No Norte do Brasil, CICV apoia cuidadores de abrigos que acolhem crianças e adolescentes

São muitos os desafios de cuidar de crianças e adolescentes em um abrigo. Soma-se a isso a tensão com a pandemia de Covid-19, doença de fácil contágio e que pode se agravar. Pensando em cuidar do bem-estar de quem trabalha diante desses desafios, o Comitê Internacional da Cruz Vermelha (CICV) fez uma avaliação psicológica e organizou pela primeira vez no estado de Roraima uma oficina voltada a esses profissionais de uma linha de frente importante: a do acolhimento.

"É essencial que esses profissionais possam receber preparação e apoio adequados para que se sintam bem emocionalmente, além de poder oferecer um cuidado de qualidade às crianças e adolescentes", explica a responsável pelo programa Saúde Mental e Apoio Psicossocial do CICV para Brasil e países do Cone Sul, Renata Reali. "Atuar na linha de frente de serviços de acolhimento de crianças e adolescentes podem vivenciar situações de dificuldades, estresse, angústias devido à natureza de seus trabalhos."

No estado fronteiriço de Roraima, norte do Brasil, o CICV trabalha para responder às consequências humanitárias da migração – tanto sobre a população migrante como a população acolhedora. Essa realidade de fluxo migratório também mudou o cenário dos abrigos de Boa Vista. Se anos atrás, crianças e adolescentes eram brasileiros, hoje a maioria dos abrigados e abrigadas é composta por migrantes, que trazem em sua bagagem um novo idioma, uma nova cultura, e, muitas vezes, histórias difíceis seja do seu local de origem, seja da jornada até o Brasil.

Oficina voltada aos profissionais responsáveis pelo acolhimento de crianças e adolescentes em Roraima. Foto: Tiago Orihuela/CICV

"Quando nós recebemos a adolescente, o maior desafio no momento é aquele primeiro trabalho acolhedor que a gente faz", conta Nilza de Souza, cuidadora do abrigo feminino de Boa Vista (RR) há nove anos. "O impacto maior nas nossas vidas é que a gente vê como nosso trabalho faz a diferença: sobreviventes de todas as formas de violência, e a gente consegue, na maioria das vezes, devolver a dignidade daquelas meninas, assegurando e mantendo os direitos que elas têm diante do Estatuto da Criança e do Adolescente (ECA), como agora nessa migração."
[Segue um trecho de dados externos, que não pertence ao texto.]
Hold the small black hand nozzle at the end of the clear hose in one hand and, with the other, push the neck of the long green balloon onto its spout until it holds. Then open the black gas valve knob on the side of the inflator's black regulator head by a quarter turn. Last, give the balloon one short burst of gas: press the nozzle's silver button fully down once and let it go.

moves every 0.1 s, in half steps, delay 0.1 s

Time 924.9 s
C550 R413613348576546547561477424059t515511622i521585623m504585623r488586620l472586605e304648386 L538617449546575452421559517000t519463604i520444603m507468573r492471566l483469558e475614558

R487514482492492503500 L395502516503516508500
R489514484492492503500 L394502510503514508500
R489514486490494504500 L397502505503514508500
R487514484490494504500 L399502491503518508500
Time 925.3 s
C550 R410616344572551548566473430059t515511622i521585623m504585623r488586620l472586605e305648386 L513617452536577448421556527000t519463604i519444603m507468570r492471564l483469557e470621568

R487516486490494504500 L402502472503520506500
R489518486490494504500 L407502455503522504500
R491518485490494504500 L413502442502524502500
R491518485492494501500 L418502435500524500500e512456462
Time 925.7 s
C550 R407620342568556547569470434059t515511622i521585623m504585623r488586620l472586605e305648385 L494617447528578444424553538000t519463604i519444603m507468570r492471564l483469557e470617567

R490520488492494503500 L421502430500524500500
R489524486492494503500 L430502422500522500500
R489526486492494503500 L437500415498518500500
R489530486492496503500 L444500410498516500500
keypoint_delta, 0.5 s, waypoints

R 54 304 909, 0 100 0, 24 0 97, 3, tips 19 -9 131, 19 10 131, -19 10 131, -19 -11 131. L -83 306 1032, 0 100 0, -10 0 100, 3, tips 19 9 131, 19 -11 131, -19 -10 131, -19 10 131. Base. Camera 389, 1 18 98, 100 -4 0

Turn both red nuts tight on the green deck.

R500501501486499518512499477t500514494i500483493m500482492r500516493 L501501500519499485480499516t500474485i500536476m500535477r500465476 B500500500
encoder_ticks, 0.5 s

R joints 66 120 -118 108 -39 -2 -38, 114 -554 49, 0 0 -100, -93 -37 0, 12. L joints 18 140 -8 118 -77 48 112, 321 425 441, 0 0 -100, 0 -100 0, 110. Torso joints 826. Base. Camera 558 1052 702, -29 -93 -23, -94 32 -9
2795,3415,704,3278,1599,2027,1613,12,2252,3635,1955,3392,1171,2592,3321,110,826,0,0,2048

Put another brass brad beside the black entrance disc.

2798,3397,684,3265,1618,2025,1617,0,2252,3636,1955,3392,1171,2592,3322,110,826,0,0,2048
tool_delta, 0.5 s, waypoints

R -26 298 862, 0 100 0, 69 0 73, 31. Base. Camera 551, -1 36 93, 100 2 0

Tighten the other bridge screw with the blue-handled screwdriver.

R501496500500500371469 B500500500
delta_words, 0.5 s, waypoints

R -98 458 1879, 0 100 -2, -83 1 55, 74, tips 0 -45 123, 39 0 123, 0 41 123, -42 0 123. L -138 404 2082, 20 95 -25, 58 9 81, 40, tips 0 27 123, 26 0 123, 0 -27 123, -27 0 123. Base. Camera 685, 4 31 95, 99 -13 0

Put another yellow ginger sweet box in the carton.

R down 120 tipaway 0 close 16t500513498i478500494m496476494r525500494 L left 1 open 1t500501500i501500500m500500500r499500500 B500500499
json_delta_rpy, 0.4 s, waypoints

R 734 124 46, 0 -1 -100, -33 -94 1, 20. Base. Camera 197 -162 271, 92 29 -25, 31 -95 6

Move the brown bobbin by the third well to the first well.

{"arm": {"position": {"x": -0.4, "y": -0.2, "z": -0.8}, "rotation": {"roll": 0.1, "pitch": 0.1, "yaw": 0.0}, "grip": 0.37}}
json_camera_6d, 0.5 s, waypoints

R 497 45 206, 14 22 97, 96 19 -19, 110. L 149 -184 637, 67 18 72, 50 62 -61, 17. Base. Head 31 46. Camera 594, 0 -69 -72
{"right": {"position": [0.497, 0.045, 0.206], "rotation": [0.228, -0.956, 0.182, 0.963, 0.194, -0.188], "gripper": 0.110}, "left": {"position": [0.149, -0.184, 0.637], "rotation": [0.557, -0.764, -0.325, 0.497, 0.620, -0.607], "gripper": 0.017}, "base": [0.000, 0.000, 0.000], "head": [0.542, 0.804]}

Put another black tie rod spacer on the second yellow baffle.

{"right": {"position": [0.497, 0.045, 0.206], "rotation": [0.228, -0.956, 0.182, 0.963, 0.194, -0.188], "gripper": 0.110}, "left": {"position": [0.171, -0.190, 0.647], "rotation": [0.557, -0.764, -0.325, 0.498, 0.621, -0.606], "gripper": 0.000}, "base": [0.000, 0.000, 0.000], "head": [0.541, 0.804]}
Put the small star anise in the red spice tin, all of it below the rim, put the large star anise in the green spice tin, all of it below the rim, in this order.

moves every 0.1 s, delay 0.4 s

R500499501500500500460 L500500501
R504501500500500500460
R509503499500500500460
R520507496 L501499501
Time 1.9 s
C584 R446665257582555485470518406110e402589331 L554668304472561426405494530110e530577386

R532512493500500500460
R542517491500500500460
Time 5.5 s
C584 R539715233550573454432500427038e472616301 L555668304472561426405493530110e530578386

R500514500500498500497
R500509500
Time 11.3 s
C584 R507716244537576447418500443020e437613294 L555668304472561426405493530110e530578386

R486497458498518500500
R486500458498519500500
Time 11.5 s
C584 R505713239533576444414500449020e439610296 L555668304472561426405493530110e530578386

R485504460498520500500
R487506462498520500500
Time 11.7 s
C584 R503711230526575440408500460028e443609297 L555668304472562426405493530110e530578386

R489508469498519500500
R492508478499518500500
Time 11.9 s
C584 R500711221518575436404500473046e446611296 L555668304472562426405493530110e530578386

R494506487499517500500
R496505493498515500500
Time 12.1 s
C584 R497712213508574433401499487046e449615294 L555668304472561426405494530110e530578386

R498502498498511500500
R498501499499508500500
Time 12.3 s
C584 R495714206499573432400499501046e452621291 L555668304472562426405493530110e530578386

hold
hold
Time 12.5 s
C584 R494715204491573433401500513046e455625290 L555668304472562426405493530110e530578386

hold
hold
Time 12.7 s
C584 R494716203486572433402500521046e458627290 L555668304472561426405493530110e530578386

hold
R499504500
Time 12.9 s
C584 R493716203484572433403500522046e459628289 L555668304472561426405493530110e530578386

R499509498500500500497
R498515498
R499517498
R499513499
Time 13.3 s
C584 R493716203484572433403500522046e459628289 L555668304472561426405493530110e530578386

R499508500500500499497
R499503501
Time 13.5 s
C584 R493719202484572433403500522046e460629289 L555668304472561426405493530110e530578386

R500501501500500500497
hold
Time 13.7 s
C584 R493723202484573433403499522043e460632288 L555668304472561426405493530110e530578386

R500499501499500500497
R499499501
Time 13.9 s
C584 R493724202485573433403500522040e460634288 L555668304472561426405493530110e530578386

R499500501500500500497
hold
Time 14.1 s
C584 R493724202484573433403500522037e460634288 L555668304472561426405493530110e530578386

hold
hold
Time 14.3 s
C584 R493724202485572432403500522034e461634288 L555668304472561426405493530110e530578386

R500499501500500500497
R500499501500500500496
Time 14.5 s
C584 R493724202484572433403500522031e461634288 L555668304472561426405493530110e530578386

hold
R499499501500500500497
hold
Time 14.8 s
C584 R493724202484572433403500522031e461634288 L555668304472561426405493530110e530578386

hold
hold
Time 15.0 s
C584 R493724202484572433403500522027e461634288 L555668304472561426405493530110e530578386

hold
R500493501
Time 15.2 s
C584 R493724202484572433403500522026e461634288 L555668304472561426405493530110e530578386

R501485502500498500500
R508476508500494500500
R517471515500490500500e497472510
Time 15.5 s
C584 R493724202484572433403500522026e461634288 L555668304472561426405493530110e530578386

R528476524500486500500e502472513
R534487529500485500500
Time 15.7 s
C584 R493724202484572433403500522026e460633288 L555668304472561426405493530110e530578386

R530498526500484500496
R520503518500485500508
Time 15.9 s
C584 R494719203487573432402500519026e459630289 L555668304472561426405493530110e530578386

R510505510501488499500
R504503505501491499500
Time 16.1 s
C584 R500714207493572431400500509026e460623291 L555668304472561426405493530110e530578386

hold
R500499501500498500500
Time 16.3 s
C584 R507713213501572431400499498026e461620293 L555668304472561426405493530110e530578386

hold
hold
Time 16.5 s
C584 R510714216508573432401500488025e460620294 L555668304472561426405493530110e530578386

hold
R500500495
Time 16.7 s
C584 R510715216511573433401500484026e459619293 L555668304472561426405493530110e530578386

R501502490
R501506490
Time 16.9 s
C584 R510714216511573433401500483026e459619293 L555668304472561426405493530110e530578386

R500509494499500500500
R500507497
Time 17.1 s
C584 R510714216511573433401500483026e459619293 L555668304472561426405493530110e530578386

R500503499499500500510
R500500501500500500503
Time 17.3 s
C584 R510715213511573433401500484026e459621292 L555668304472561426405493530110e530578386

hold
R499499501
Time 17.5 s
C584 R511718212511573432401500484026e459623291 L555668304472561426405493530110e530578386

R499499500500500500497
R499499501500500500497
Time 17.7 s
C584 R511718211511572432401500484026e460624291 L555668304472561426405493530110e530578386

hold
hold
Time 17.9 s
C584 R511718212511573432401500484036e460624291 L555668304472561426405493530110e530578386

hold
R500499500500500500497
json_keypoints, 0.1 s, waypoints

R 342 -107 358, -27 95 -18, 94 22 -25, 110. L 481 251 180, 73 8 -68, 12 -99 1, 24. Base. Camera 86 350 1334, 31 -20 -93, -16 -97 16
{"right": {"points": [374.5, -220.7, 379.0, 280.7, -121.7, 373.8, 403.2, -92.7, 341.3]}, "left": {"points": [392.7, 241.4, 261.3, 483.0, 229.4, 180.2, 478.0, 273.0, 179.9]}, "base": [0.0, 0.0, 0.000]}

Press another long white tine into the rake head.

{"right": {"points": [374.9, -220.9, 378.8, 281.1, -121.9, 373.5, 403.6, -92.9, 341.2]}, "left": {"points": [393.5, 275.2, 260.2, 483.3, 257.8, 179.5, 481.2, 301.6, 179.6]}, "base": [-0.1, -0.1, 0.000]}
Esse trabalho, no entanto, traz um custo emocional para quem lida com situações difíceis. "Já teve dia em que pensei: 'hoje eu vou desistir', porque eu estava achando muito pesado, porque trabalhamos com públicos de vários tipos. Você precisa ter todo um emocional para saber lidar vários tipos de situação", relata Leidimar Peixoto, cuidadora em abrigos há 20 anos.

Para Nilza, Leidimar e outros 50 cuidadores de abrigos em Boa Vista (RR), ser percebido/a com humanidade e não com "super poderes" em uma oficina de cuidados psicossociais, com espaço seguro de troca de experiência e aprendizagem de técnicas de gestão do estresse foi fundamental. "A gente vive se desgastando psicologicamente, fisicamente, emocionalmente muito mais ainda. Porque você lida com situações bastante difíceis lá dentro. Então a gente luta muito para que haja esse cuidado com o cuidador", explica Nilza Souza.

Momento de dinâmica com as cuidadores dos abrigos. Foto: Tiago Orihuela/CICV

"O CICV começou a entender que as pessoas precisavam ser cuidadas também, principalmente aquelas que estavam no contato direto com os abrigados", explica a psicóloga Mariana Fraga Pfister, que conduziu a oficina com os cuidadores como facilitadora. "Além de ser uma ação preventiva, também é para ajudar ao que já sentem. Então, como pedir ajuda, quando reconhecer que precisa de ajuda, desmistificar a saúde mental."